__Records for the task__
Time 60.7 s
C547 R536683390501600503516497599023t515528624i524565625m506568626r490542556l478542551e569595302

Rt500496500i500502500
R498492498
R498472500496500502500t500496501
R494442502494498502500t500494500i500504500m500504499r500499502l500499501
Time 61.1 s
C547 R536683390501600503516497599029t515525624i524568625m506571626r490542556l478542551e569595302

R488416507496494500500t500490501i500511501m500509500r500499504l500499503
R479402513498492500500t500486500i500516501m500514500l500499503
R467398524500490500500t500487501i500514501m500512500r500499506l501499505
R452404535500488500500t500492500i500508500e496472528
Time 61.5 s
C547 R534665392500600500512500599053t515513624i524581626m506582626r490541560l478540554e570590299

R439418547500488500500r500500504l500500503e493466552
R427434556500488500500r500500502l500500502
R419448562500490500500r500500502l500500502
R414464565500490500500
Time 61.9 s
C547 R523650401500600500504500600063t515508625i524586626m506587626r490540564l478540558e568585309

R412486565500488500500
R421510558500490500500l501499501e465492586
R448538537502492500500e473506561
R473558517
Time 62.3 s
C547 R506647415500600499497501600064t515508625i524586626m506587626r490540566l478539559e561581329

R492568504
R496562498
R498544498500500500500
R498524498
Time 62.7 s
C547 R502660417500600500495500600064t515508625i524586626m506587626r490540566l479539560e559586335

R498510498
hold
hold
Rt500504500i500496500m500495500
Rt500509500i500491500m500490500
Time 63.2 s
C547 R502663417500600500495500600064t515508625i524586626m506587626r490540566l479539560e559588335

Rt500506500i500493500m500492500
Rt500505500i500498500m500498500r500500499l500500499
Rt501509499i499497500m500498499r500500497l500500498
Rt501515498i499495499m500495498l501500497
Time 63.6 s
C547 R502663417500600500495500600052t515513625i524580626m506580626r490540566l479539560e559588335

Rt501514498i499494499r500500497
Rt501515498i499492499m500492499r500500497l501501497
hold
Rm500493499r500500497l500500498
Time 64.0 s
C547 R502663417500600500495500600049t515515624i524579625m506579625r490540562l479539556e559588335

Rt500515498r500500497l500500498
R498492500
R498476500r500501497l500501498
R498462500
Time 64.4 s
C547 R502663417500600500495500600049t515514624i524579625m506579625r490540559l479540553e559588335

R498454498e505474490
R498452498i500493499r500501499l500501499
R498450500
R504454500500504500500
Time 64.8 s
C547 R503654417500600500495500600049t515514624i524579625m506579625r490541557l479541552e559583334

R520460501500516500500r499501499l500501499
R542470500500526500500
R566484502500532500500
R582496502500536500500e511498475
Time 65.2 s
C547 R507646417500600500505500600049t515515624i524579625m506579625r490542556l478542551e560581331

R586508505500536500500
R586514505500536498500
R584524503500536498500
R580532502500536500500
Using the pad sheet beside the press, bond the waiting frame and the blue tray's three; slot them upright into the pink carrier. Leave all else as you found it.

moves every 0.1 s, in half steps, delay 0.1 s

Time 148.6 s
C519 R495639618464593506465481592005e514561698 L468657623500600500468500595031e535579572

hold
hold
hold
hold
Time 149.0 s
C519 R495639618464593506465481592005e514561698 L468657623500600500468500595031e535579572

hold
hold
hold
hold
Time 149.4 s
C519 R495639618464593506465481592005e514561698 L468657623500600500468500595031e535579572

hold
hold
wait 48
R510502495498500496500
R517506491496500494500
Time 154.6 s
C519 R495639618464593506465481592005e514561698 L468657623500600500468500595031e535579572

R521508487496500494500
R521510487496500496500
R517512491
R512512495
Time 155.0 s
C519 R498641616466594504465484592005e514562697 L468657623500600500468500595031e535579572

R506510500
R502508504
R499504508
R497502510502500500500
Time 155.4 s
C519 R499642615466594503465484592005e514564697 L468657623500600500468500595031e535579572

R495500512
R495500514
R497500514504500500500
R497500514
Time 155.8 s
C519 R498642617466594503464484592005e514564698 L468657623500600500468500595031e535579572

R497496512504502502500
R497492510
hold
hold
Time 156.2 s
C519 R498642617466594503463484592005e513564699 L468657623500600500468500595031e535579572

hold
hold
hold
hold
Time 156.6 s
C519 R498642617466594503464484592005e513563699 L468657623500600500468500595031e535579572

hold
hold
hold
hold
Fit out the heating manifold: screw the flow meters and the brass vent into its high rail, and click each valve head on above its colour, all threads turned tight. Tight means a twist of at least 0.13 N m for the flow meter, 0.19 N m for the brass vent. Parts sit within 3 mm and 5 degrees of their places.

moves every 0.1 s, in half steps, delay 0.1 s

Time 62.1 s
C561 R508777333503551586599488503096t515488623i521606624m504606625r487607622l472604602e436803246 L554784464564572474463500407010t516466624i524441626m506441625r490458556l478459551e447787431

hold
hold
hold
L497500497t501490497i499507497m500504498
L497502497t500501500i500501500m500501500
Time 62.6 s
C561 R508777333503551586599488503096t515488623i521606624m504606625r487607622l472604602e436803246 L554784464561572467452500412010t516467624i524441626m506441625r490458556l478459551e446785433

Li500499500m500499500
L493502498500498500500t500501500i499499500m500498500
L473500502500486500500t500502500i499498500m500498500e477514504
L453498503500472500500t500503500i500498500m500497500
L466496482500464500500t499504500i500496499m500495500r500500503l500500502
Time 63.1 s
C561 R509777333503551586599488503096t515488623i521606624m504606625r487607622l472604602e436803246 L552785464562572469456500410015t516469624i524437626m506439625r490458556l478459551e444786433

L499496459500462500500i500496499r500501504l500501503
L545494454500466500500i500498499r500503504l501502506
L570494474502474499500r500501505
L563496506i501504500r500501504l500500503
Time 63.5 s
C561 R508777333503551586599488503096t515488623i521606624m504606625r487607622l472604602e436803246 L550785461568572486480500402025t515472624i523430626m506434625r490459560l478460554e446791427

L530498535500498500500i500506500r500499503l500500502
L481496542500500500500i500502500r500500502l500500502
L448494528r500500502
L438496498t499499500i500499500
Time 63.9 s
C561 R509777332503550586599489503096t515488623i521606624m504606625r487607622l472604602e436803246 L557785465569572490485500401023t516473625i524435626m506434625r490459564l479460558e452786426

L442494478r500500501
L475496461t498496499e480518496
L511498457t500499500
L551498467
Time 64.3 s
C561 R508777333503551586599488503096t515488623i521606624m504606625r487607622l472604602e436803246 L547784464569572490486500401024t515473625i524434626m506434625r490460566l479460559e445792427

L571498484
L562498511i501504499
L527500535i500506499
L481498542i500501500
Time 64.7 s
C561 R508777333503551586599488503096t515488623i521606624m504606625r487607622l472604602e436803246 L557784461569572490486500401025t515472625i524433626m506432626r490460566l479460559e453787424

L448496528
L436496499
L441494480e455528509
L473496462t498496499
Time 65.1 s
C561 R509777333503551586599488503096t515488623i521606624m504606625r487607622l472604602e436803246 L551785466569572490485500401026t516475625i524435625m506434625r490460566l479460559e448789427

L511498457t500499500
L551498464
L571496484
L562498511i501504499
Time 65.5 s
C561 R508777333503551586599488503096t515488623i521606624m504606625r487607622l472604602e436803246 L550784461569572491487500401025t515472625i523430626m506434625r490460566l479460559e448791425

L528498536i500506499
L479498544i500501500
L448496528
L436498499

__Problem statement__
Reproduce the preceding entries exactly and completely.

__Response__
Time 60.7 s
C547 R536683390501600503516497599023t515528624i524565625m506568626r490542556l478542551e569595302

Rt500496500i500502500
R498492498
R498472500496500502500t500496501
R494442502494498502500t500494500i500504500m500504499r500499502l500499501
Time 61.1 s
C547 R536683390501600503516497599029t515525624i524568625m506571626r490542556l478542551e569595302

R488416507496494500500t500490501i500511501m500509500r500499504l500499503
R479402513498492500500t500486500i500516501m500514500l500499503
R467398524500490500500t500487501i500514501m500512500r500499506l501499505
R452404535500488500500t500492500i500508500e496472528
Time 61.5 s
C547 R534665392500600500512500599053t515513624i524581626m506582626r490541560l478540554e570590299

R439418547500488500500r500500504l500500503e493466552
R427434556500488500500r500500502l500500502
R419448562500490500500r500500502l500500502
R414464565500490500500
Time 61.9 s
C547 R523650401500600500504500600063t515508625i524586626m506587626r490540564l478540558e568585309

R412486565500488500500
R421510558500490500500l501499501e465492586
R448538537502492500500e473506561
R473558517
Time 62.3 s
C547 R506647415500600499497501600064t515508625i524586626m506587626r490540566l478539559e561581329

R492568504
R496562498
R498544498500500500500
R498524498
Time 62.7 s
C547 R502660417500600500495500600064t515508625i524586626m506587626r490540566l479539560e559586335

R498510498
hold
hold
Rt500504500i500496500m500495500
Rt500509500i500491500m500490500
Time 63.2 s
C547 R502663417500600500495500600064t515508625i524586626m506587626r490540566l479539560e559588335

Rt500506500i500493500m500492500
Rt500505500i500498500m500498500r500500499l500500499
Rt501509499i499497500m500498499r500500497l500500498
Rt501515498i499495499m500495498l501500497
Time 63.6 s
C547 R502663417500600500495500600052t515513625i524580626m506580626r490540566l479539560e559588335

Rt501514498i499494499r500500497
Rt501515498i499492499m500492499r500500497l501501497
hold
Rm500493499r500500497l500500498
Time 64.0 s
C547 R502663417500600500495500600049t515515624i524579625m506579625r490540562l479539556e559588335

Rt500515498r500500497l500500498
R498492500
R498476500r500501497l500501498
R498462500
Time 64.4 s
C547 R502663417500600500495500600049t515514624i524579625m506579625r490540559l479540553e559588335

R498454498e505474490
R498452498i500493499r500501499l500501499
R498450500
R504454500500504500500
Time 64.8 s
C547 R503654417500600500495500600049t515514624i524579625m506579625r490541557l479541552e559583334

R520460501500516500500r499501499l500501499
R542470500500526500500
R566484502500532500500
R582496502500536500500e511498475
Time 65.2 s
C547 R507646417500600500505500600049t515515624i524579625m506579625r490542556l478542551e560581331

R586508505500536500500
R586514505500536498500
R584524503500536498500
R580532502500536500500
Using the pad sheet beside the press, bond the waiting frame and the blue tray's three; slot them upright into the pink carrier. Leave all else as you found it.

moves every 0.1 s, in half steps, delay 0.1 s

Time 148.6 s
C519 R495639618464593506465481592005e514561698 L468657623500600500468500595031e535579572

hold
hold
hold
hold
Time 149.0 s
C519 R495639618464593506465481592005e514561698 L468657623500600500468500595031e535579572

hold
hold
hold
hold
Time 149.4 s
C519 R495639618464593506465481592005e514561698 L468657623500600500468500595031e535579572

hold
hold
wait 48
R510502495498500496500
R517506491496500494500
Time 154.6 s
C519 R495639618464593506465481592005e514561698 L468657623500600500468500595031e535579572

R521508487496500494500
R521510487496500496500
R517512491
R512512495
Time 155.0 s
C519 R498641616466594504465484592005e514562697 L468657623500600500468500595031e535579572

R506510500
R502508504
R499504508
R497502510502500500500
Time 155.4 s
C519 R499642615466594503465484592005e514564697 L468657623500600500468500595031e535579572

R495500512
R495500514
R497500514504500500500
R497500514
Time 155.8 s
C519 R498642617466594503464484592005e514564698 L468657623500600500468500595031e535579572

R497496512504502502500
R497492510
hold
hold
Time 156.2 s
C519 R498642617466594503463484592005e513564699 L468657623500600500468500595031e535579572

hold
hold
hold
hold
Time 156.6 s
C519 R498642617466594503464484592005e513563699 L468657623500600500468500595031e535579572

hold
hold
hold
hold
Fit out the heating manifold: screw the flow meters and the brass vent into its high rail, and click each valve head on above its colour, all threads turned tight. Tight means a twist of at least 0.13 N m for the flow meter, 0.19 N m for the brass vent. Parts sit within 3 mm and 5 degrees of their places.

moves every 0.1 s, in half steps, delay 0.1 s

Time 62.1 s
C561 R508777333503551586599488503096t515488623i521606624m504606625r487607622l472604602e436803246 L554784464564572474463500407010t516466624i524441626m506441625r490458556l478459551e447787431

hold
hold
hold
L497500497t501490497i499507497m500504498
L497502497t500501500i500501500m500501500
Time 62.6 s
C561 R508777333503551586599488503096t515488623i521606624m504606625r487607622l472604602e436803246 L554784464561572467452500412010t516467624i524441626m506441625r490458556l478459551e446785433

Li500499500m500499500
L493502498500498500500t500501500i499499500m500498500
L473500502500486500500t500502500i499498500m500498500e477514504
L453498503500472500500t500503500i500498500m500497500
L466496482500464500500t499504500i500496499m500495500r500500503l500500502
Time 63.1 s
C561 R509777333503551586599488503096t515488623i521606624m504606625r487607622l472604602e436803246 L552785464562572469456500410015t516469624i524437626m506439625r490458556l478459551e444786433

L499496459500462500500i500496499r500501504l500501503
L545494454500466500500i500498499r500503504l501502506
L570494474502474499500r500501505
L563496506i501504500r500501504l500500503
Time 63.5 s
C561 R508777333503551586599488503096t515488623i521606624m504606625r487607622l472604602e436803246 L550785461568572486480500402025t515472624i523430626m506434625r490459560l478460554e446791427

L530498535500498500500i500506500r500499503l500500502
L481496542500500500500i500502500r500500502l500500502
L448494528r500500502
L438496498t499499500i500499500
Time 63.9 s
C561 R509777332503550586599489503096t515488623i521606624m504606625r487607622l472604602e436803246 L557785465569572490485500401023t516473625i524435626m506434625r490459564l479460558e452786426

L442494478r500500501
L475496461t498496499e480518496
L511498457t500499500
L551498467
Time 64.3 s
C561 R508777333503551586599488503096t515488623i521606624m504606625r487607622l472604602e436803246 L547784464569572490486500401024t515473625i524434626m506434625r490460566l479460559e445792427

L571498484
L562498511i501504499
L527500535i500506499
L481498542i500501500
Time 64.7 s
C561 R508777333503551586599488503096t515488623i521606624m504606625r487607622l472604602e436803246 L557784461569572490486500401025t515472625i524433626m506432626r490460566l479460559e453787424

L448496528
L436496499
L441494480e455528509
L473496462t498496499
Time 65.1 s
C561 R509777333503551586599488503096t515488623i521606624m504606625r487607622l472604602e436803246 L551785466569572490485500401026t516475625i524435625m506434625r490460566l479460559e448789427

L511498457t500499500
L551498464
L571496484
L562498511i501504499
Time 65.5 s
C561 R508777333503551586599488503096t515488623i521606624m504606625r487607622l472604602e436803246 L550784461569572491487500401025t515472625i523430626m506434625r490460566l479460559e448791425

L528498536i500506499
L479498544i500501500
L448496528
L436498499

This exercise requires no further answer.